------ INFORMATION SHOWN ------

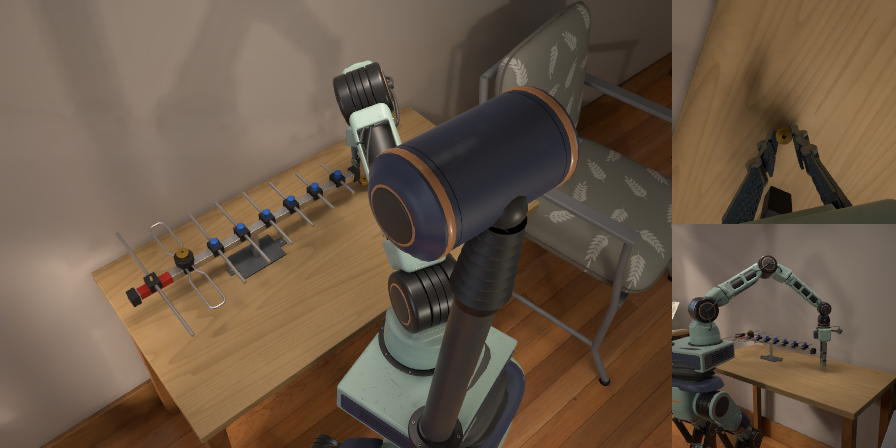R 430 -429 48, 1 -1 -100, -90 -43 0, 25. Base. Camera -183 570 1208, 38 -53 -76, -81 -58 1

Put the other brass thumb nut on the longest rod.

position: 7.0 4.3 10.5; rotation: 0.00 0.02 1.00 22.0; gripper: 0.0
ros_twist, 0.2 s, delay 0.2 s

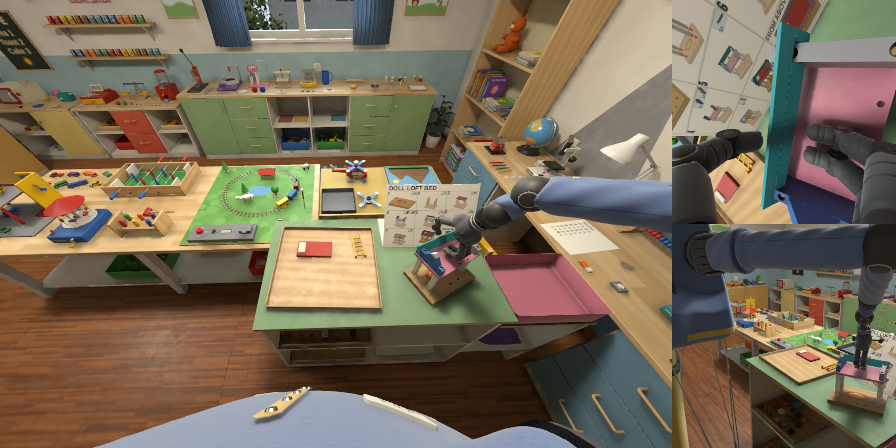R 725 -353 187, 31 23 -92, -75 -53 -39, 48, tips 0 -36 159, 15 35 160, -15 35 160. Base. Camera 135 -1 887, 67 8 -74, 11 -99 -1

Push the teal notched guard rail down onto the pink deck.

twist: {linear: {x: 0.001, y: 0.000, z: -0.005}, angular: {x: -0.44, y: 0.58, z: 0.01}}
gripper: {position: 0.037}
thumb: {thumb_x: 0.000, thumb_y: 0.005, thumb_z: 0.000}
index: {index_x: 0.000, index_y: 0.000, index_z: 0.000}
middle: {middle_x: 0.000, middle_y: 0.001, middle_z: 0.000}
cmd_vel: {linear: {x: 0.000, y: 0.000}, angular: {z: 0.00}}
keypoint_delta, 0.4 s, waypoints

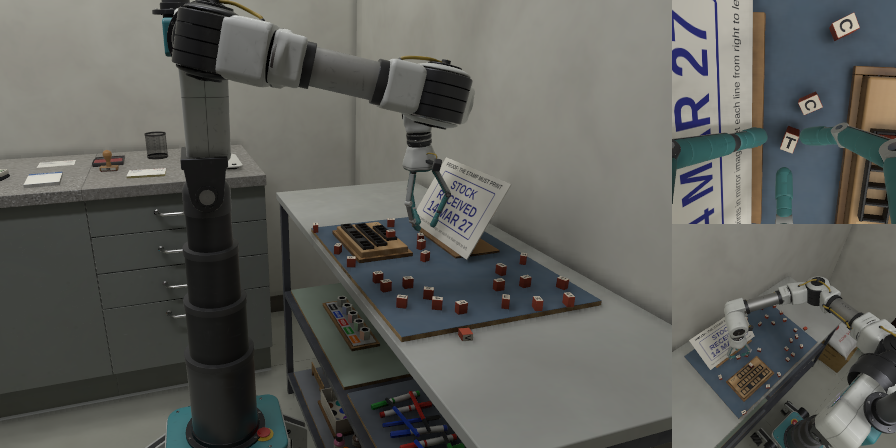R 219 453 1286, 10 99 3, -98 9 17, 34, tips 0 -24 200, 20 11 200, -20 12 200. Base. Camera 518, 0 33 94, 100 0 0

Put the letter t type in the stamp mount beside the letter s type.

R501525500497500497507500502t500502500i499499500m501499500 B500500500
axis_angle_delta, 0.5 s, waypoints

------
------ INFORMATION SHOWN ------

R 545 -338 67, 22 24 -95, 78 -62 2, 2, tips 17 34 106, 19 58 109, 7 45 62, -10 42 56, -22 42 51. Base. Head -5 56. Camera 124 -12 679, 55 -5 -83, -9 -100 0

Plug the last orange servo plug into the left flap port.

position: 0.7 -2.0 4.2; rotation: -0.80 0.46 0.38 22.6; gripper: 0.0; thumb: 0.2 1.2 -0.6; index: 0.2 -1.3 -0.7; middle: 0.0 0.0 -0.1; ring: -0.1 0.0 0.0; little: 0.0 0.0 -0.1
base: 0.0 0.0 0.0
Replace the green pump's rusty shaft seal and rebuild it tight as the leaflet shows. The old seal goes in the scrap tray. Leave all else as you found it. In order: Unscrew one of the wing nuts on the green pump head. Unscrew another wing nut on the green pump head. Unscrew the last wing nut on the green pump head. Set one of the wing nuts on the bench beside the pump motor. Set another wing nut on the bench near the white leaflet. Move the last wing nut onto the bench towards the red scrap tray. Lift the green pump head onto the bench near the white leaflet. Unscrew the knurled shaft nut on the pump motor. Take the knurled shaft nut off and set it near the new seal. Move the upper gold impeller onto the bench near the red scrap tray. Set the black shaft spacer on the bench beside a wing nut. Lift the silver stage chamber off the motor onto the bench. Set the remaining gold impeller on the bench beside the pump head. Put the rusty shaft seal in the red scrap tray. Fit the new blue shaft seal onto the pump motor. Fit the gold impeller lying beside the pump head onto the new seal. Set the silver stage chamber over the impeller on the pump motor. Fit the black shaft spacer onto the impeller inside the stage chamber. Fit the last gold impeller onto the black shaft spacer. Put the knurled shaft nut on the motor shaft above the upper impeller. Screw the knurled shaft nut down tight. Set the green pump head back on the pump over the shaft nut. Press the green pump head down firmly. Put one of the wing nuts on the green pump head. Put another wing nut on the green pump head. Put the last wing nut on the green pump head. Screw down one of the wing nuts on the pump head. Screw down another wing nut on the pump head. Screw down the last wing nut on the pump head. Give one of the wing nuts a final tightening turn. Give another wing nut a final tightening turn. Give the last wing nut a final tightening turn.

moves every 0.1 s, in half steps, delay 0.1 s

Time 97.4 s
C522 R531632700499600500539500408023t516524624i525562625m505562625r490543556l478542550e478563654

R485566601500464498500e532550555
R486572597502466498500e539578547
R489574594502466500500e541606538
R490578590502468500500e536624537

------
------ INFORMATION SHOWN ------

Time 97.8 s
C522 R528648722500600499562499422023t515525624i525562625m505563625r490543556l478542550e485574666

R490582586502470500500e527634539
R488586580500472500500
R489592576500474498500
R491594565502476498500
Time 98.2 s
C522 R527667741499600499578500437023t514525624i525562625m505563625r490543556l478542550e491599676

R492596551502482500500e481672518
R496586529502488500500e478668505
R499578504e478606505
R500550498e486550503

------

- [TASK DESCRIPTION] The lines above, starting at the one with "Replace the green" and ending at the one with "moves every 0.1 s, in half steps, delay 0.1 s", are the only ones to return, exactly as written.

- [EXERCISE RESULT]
Replace the green pump's rusty shaft seal and rebuild it tight as the leaflet shows. The old seal goes in the scrap tray. Leave all else as you found it. In order: Unscrew one of the wing nuts on the green pump head. Unscrew another wing nut on the green pump head. Unscrew the last wing nut on the green pump head. Set one of the wing nuts on the bench beside the pump motor. Set another wing nut on the bench near the white leaflet. Move the last wing nut onto the bench towards the red scrap tray. Lift the green pump head onto the bench near the white leaflet. Unscrew the knurled shaft nut on the pump motor. Take the knurled shaft nut off and set it near the new seal. Move the upper gold impeller onto the bench near the red scrap tray. Set the black shaft spacer on the bench beside a wing nut. Lift the silver stage chamber off the motor onto the bench. Set the remaining gold impeller on the bench beside the pump head. Put the rusty shaft seal in the red scrap tray. Fit the new blue shaft seal onto the pump motor. Fit the gold impeller lying beside the pump head onto the new seal. Set the silver stage chamber over the impeller on the pump motor. Fit the black shaft spacer onto the impeller inside the stage chamber. Fit the last gold impeller onto the black shaft spacer. Put the knurled shaft nut on the motor shaft above the upper impeller. Screw the knurled shaft nut down tight. Set the green pump head back on the pump over the shaft nut. Press the green pump head down firmly. Put one of the wing nuts on the green pump head. Put another wing nut on the green pump head. Put the last wing nut on the green pump head. Screw down one of the wing nuts on the pump head. Screw down another wing nut on the pump head. Screw down the last wing nut on the pump head. Give one of the wing nuts a final tightening turn. Give another wing nut a final tightening turn. Give the last wing nut a final tightening turn.

moves every 0.1 s, in half steps, delay 0.1 s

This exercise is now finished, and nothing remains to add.